В двух веках. Жизненный отчет российского государственного и политического деятеля, члена Второй Государственной думы (Гессен) - страница 39

Одно из поручений, на меня выпавших, было уже более серьезно и рискованно: нужно было доставить из Харькова в Одессу транспорт девятого выпуска журнала «Народная воля». Чтобы объяснить родителям неожиданный отъезд, пришлось пуститься на обман: я уверил, и то не отца, а мать для передачи ему, что должен проведать заболевшую приятельницу. Подобные выдумки доставались мне очень дорого, я краснел до корней волос, но в данном случае смущение не могло заронить никакого подозрения: и само по себе такое признание должно было вызвать краску на лице и немало огорчило отца опасениями о неравном браке или, еще хуже, о внебрачном сожительстве. Тем сильнее я был тронут, когда за час перед отъездом отец зашел в мою комнату и с вопросом: «А разве у тебя есть деньги?» – протянул мне несколько кредиток.

Явка в Харькове была дана к студенту последнего курса Тиличееву, уже женатому, и у него я встретил знаменитую Веру Фигнер (конечно, под псевдонимом, который я раскрыл уже много позже, и тем беспристрастнее будет мое утверждение, что она производила обаятельное впечатление изумительной цельностью своего прекрасного облика). Тиличеев, по окончании университета, поступил на службу по дворцовому ведомству и жил в одном из флигелей Аничкова дворца, куда я, переселившись в Петербург, носил ему нелегальщину, которую он принимал уже не очень охотно.

В Харькове тогда учился Сеня, и с ним я приятно проводил время, свободное от «обязанностей», но больших усилий воли требовала одна из самых священных обязанностей и на него распространить тайну истинной цели моего приезда. Сеня убедил воспользоваться пребыванием в Харькове, чтобы проконсультироваться у тогда уже на весь Юг славившегося профессора-офтальмолога Л. Л. Гиршмана, на редкость очаровательного человека. Небольшого роста, поджарый, очень подвижный, он поражал любовной внимательностью и отеческой заботливостью о посетителе, точно вы – единственный пациент и не ждут в переполненных приемных еще десятки жаждущих его помощи. Меня он успокоил насчет состояния зрения, но думаю, что и неблагоприятный диагноз не мог бы ослабить душевного умиления, которое оставалось после посещения его…

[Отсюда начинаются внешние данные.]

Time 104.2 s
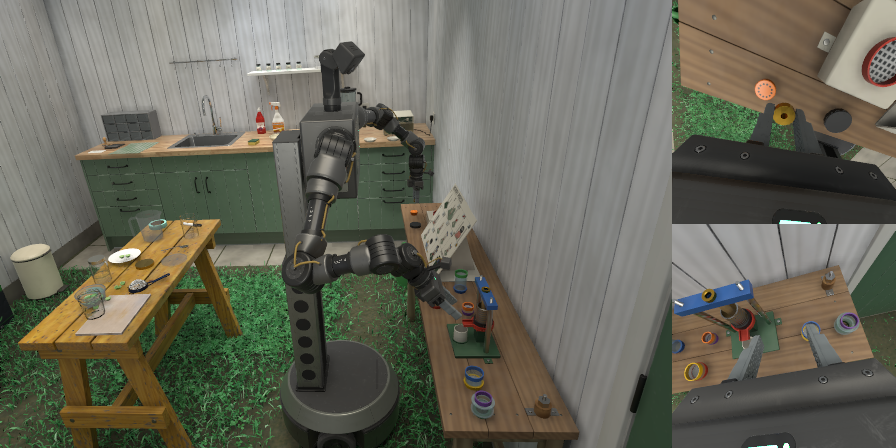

Я уезжал из Харькова вечерним поездом, конечно, в третьем классе, в переполненном вагоне. И сейчас еще отчетливо вижу небольшую плетеную корзину, в которой среди дорожного багажа хранилась драгоценная кладь – штук сто экземпляров «Народной воли». Я был очень взволнован, но отнюдь не мыслью об опасности, а предвкушением удовольствия за умело выполненное поручение и, намереваясь всю ночь бодрствовать, скоро уснул, сидя в неудобной позе, сном праведника. Это не было, однако, пренебрежением, готовностью встретить опасность, «пострадать за правду», а просто не было места для мысли, что предвкушение удовольствия, доводившее меня иногда до состояния опьянения, может разрешиться арестантской камерой. Но хотя груз доставлен был благополучно, предвкушение снова оказалось ярче действительности: суровый гувернер ограничился только улыбкой, сопровождаемой усиленным тиком лица.